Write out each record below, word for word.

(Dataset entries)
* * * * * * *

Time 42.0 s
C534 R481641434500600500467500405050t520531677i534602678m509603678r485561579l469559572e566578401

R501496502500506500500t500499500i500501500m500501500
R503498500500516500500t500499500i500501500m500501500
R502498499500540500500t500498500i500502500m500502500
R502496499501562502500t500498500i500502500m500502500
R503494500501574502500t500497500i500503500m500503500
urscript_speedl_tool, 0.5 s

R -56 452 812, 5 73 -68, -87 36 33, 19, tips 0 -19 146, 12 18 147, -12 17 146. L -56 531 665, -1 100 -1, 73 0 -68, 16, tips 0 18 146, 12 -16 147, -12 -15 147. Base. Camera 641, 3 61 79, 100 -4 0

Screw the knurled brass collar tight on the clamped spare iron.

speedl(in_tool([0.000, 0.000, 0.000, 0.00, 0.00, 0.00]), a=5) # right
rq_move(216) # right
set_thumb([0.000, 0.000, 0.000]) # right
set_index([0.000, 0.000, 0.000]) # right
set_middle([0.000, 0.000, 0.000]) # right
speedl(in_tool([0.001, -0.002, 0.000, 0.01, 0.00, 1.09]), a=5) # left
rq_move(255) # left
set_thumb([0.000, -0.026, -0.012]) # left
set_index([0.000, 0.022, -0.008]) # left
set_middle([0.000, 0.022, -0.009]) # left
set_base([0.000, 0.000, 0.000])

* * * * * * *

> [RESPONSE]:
Time 42.0 s
C534 R481641434500600500467500405050t520531677i534602678m509603678r485561579l469559572e566578401

R501496502500506500500t500499500i500501500m500501500
R503498500500516500500t500499500i500501500m500501500
R502498499500540500500t500498500i500502500m500502500
R502496499501562502500t500498500i500502500m500502500
R503494500501574502500t500497500i500503500m500503500
urscript_speedl_tool, 0.5 s

R -56 452 812, 5 73 -68, -87 36 33, 19, tips 0 -19 146, 12 18 147, -12 17 146. L -56 531 665, -1 100 -1, 73 0 -68, 16, tips 0 18 146, 12 -16 147, -12 -15 147. Base. Camera 641, 3 61 79, 100 -4 0

Screw the knurled brass collar tight on the clamped spare iron.

speedl(in_tool([0.000, 0.000, 0.000, 0.00, 0.00, 0.00]), a=5) # right
rq_move(216) # right
set_thumb([0.000, 0.000, 0.000]) # right
set_index([0.000, 0.000, 0.000]) # right
set_middle([0.000, 0.000, 0.000]) # right
speedl(in_tool([0.001, -0.002, 0.000, 0.01, 0.00, 1.09]), a=5) # left
rq_move(255) # left
set_thumb([0.000, -0.026, -0.012]) # left
set_index([0.000, 0.022, -0.008]) # left
set_middle([0.000, 0.022, -0.009]) # left
set_base([0.000, 0.000, 0.000])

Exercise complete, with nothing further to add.